Decision Date15 October 2020
Docket NumberCourt of Appeals Case No. 20A-CC-904
Citation158 N.E.3d 407
Parties Ericka BUTLER, Appellant-Defendant, v. SYMMERGY CLINIC, PC, Appellee-Plaintiff
CourtIndiana Appellate Court

Appellant Pro Se: Ericka Butler, Indianapolis, Indiana

Attorney for Appellee: Richard B. Gonon, Indianapolis, Indiana

May, Judge.

[1] Ericka Butler appeals the trial court's entry of summary judgment in favor of Symmergy Clinic, PC. She raises one issue on appeal, which we revise and restate as whether the trial court erred in granting Symmergy's combined motion for summary judgment on its claim against Butler and Butler's counterclaims against Symmergy. We affirm in part, reverse in part, and remand.

Facts and Procedural History1

[2] Butler was involved in an automobile accident in August 2014, and her family doctor referred her to Symmergy, an Indianapolis chiropractic clinic. Butler sought treatment at the clinic for neck pain and headaches, which injuries Butler attributed to her automobile accident.

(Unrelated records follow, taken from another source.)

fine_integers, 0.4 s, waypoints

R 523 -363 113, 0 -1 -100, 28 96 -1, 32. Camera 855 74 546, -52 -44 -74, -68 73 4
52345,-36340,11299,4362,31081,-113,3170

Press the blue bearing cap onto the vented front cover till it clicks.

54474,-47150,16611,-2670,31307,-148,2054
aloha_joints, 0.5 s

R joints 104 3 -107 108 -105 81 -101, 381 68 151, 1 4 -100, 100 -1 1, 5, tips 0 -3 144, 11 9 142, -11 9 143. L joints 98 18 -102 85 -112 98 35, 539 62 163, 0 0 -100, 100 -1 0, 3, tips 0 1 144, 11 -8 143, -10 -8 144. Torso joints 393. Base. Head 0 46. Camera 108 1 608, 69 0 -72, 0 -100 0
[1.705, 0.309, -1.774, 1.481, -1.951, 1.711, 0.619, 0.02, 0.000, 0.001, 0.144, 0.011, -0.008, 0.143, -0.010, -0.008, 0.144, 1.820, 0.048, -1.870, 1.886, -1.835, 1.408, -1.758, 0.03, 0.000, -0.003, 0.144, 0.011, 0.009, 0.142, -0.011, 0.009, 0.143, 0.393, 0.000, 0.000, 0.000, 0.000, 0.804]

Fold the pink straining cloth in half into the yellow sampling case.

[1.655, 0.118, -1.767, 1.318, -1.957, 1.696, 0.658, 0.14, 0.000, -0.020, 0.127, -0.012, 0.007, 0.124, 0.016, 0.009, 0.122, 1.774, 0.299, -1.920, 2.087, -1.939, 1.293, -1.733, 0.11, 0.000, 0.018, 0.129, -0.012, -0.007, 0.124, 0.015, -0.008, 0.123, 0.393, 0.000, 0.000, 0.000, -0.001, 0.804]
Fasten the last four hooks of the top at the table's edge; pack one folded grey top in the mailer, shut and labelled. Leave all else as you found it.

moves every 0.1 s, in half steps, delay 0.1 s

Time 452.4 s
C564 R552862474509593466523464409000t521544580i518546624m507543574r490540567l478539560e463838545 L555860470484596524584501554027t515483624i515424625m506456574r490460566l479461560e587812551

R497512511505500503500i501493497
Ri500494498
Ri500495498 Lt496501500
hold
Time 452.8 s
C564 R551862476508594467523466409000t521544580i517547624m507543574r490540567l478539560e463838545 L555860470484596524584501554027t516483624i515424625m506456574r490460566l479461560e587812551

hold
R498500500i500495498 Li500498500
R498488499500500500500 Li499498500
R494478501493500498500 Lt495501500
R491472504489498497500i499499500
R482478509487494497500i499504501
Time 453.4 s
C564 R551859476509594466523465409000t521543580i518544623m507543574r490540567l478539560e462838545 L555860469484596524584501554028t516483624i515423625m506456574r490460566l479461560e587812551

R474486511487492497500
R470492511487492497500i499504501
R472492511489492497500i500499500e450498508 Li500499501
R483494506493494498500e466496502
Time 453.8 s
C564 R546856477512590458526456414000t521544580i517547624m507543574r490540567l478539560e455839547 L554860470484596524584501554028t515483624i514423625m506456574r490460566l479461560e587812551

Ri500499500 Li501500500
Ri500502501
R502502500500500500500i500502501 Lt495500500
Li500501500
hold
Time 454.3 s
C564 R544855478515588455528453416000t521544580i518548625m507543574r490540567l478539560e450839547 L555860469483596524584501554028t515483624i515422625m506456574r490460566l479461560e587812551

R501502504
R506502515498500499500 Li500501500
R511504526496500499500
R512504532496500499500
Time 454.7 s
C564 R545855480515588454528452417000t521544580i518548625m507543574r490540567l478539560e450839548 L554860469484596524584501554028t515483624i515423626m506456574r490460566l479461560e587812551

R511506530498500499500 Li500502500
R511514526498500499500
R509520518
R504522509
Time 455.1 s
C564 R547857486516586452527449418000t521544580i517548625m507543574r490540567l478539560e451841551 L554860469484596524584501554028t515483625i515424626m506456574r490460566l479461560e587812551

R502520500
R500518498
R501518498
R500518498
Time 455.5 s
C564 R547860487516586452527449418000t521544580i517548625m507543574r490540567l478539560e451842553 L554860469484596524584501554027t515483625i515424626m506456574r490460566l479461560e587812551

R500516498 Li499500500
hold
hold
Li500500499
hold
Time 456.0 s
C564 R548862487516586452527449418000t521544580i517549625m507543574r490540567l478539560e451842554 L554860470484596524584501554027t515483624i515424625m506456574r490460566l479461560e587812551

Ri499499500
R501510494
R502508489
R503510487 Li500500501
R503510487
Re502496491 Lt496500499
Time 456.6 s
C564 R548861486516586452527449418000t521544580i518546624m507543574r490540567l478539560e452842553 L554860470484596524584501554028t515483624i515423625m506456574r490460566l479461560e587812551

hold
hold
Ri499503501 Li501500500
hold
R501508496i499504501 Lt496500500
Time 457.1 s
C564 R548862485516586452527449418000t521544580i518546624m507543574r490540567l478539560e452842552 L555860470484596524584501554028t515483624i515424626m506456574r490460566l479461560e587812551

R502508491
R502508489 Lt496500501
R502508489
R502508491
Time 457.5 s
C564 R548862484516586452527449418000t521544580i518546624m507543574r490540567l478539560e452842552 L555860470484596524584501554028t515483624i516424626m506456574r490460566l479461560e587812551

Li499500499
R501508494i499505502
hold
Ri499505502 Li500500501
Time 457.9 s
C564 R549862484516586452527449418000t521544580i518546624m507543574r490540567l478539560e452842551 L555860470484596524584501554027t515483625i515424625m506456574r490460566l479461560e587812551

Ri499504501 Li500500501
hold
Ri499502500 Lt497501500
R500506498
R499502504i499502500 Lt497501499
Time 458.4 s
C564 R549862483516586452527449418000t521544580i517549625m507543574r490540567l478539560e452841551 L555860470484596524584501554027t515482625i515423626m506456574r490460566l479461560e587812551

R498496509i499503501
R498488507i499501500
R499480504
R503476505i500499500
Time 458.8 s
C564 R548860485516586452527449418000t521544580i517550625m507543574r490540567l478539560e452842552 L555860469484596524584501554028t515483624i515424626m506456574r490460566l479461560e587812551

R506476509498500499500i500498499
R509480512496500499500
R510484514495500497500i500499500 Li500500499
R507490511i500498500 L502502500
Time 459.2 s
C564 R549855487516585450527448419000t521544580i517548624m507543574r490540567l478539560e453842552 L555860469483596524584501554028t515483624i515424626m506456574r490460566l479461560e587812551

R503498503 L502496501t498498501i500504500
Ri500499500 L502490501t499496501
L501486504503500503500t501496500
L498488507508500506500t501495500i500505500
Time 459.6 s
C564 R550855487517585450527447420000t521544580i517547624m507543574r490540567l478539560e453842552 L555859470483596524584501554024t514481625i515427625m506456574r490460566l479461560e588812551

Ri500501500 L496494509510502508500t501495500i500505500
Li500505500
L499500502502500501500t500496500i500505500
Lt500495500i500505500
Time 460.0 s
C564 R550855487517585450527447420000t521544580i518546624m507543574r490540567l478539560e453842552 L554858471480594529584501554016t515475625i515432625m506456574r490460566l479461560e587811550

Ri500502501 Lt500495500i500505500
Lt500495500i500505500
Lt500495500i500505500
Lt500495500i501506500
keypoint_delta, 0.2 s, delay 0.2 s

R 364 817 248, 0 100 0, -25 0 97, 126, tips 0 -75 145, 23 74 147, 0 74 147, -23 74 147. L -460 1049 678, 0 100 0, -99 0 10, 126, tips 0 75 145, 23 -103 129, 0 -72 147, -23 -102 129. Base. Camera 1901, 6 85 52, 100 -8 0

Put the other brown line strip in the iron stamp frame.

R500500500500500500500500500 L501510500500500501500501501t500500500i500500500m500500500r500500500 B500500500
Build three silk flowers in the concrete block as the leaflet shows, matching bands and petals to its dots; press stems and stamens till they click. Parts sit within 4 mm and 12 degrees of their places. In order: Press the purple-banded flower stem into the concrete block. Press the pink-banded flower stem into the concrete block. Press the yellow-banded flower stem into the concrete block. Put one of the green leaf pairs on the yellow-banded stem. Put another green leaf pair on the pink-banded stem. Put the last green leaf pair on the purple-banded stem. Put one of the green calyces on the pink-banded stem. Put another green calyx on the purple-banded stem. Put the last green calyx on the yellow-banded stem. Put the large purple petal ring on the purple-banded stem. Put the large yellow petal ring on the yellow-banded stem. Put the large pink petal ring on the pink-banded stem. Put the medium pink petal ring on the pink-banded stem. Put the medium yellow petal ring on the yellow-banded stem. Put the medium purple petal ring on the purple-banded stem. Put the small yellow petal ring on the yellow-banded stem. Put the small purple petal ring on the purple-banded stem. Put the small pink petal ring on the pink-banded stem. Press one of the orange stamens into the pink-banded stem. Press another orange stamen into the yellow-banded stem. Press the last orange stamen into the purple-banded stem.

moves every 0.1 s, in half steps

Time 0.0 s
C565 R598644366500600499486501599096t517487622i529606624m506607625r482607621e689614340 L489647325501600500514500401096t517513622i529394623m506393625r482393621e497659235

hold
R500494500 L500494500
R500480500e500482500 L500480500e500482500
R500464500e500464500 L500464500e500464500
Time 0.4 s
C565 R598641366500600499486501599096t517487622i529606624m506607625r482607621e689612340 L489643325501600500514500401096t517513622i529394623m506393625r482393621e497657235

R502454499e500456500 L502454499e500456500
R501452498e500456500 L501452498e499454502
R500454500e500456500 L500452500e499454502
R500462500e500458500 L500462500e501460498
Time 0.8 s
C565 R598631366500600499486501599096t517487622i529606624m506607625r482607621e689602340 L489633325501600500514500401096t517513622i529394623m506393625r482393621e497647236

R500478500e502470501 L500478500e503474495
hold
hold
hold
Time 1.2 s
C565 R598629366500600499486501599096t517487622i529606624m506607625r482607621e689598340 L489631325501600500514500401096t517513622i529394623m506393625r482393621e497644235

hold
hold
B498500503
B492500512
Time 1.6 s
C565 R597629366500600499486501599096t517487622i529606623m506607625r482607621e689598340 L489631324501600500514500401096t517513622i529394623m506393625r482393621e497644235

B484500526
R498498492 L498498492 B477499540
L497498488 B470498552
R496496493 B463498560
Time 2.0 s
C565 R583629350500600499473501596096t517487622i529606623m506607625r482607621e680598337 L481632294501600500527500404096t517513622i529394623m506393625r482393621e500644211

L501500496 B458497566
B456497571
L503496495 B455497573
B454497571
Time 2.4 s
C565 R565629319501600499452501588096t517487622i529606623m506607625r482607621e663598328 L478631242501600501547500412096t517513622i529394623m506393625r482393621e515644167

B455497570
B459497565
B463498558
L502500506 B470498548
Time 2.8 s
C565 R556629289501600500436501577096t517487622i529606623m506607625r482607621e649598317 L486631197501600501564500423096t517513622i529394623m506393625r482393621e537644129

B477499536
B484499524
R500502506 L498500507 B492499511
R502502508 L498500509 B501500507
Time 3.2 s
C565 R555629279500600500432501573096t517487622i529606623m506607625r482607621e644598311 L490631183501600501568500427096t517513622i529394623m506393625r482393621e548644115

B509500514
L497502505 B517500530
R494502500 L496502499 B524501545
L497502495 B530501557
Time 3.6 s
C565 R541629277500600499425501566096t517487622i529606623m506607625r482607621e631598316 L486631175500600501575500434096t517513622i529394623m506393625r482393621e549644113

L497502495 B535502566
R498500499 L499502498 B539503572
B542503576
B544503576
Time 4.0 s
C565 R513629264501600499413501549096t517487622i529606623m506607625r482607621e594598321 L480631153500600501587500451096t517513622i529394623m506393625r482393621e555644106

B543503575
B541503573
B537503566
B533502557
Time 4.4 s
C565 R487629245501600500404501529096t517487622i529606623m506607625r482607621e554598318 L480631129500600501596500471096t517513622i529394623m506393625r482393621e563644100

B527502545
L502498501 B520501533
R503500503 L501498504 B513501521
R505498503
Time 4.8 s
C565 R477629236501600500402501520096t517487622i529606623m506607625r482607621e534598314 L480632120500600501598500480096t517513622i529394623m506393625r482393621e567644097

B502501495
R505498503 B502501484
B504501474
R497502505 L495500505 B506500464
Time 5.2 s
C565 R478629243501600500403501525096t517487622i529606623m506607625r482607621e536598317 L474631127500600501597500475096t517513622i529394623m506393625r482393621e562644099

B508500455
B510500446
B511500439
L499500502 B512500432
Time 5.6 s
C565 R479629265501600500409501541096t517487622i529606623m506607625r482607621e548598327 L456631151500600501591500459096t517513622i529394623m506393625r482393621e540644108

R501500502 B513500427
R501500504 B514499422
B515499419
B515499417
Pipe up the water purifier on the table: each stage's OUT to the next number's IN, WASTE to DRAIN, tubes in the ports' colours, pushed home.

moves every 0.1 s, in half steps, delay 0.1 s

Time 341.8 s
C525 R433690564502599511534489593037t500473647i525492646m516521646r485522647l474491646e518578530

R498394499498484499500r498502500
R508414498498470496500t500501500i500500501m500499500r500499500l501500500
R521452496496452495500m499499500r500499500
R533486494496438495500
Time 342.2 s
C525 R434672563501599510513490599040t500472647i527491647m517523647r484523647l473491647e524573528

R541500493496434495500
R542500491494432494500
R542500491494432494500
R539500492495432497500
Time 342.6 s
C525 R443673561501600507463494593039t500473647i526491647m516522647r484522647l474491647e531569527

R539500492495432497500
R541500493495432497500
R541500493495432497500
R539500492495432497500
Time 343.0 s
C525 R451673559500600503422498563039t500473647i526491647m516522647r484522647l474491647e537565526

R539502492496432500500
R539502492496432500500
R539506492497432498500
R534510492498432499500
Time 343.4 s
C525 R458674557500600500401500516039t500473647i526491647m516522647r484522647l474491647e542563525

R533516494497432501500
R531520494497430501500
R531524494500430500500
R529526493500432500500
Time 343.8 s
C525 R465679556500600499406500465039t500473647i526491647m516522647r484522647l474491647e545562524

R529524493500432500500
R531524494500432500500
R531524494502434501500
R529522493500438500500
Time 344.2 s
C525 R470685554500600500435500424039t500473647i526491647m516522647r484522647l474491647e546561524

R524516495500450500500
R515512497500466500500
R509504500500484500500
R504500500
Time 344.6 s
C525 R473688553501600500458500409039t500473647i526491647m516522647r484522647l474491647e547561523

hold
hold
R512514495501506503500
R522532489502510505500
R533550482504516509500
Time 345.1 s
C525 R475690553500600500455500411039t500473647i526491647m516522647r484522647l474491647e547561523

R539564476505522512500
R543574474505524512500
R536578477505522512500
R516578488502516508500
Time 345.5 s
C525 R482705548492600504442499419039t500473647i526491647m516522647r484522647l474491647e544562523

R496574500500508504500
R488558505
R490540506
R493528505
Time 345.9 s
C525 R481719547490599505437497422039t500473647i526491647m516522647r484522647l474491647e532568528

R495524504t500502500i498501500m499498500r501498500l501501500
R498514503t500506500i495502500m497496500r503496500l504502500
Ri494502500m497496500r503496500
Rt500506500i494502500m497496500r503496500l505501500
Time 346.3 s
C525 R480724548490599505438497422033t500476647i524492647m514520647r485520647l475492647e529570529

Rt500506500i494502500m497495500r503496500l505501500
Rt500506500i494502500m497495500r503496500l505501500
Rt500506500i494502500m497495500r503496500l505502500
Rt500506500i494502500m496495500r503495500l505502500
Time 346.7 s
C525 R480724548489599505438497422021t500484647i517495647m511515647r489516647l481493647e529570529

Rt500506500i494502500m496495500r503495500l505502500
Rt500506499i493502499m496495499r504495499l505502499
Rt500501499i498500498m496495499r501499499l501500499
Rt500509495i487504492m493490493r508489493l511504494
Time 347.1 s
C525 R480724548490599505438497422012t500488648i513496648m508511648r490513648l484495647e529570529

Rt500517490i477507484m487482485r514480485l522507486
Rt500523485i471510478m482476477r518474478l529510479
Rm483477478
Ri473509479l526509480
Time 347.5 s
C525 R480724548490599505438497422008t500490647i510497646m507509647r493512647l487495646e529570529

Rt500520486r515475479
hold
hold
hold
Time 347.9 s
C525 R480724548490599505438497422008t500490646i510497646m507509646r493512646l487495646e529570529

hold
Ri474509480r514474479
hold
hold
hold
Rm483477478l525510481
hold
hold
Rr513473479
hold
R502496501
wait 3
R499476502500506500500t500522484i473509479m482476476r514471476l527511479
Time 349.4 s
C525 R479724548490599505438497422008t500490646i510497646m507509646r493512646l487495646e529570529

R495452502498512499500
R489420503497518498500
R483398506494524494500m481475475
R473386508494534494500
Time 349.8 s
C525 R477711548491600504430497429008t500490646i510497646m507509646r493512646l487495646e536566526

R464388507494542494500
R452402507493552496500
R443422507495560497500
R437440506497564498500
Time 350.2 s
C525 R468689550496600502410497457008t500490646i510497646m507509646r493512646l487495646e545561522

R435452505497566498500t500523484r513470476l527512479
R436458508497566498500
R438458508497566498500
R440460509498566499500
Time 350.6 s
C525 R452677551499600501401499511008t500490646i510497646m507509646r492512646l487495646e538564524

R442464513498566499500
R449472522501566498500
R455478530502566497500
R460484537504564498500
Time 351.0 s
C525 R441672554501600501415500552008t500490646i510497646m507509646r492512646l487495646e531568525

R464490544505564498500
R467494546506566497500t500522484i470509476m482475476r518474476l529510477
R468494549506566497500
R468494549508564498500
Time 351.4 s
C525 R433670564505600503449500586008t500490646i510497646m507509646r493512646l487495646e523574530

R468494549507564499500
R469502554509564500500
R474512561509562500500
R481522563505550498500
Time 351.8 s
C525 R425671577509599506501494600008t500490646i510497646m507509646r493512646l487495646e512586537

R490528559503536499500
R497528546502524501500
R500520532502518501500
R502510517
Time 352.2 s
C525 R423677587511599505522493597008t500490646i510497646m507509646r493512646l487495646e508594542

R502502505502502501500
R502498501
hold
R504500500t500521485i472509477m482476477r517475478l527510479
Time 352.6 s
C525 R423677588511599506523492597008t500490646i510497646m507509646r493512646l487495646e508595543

Butler was also pregnant at the time and experienced back pain. Tina,2 a Symmergy employee, told Butler that Symmergy "could not submit the bills to [Butler's health insurer] as this involved a motor vehicle accident." (App. Vol. II at 100.) Tina did explain to Butler that Symmergy would seek to receive payment through Butler's automobile insurance medical payment coverage. Butler then signed a "Doctor's Lien" document, which provided, "I fully understand that I am directly and fully responsible to said doctor for all medical bills submitted by him for services rendered to me and that agreement is made [illegible.]" (Id. at 67.) At the same time, Symmergy presented Butler with a brochure labeled Important Information About Insurance and Scheduled Appointments, which stated:

We offer you the convenient courtesy of submitting your insurance claims for any covered insurance benefit. You will be asked to remit only the set co-pay or co-insurance that is determined by your insurance provider at the time of service.
For any services that you have chosen to have administered but are not covered by your insurance policy, as with so many things in life, you are responsible for the cost of your care.
Insurance can be a confusing and sometimes frustrating realm. We will help you in any way we are able but encourage you to call your insurance carrier or our billing service and find out for yourself what coverage they offer for your individual plan.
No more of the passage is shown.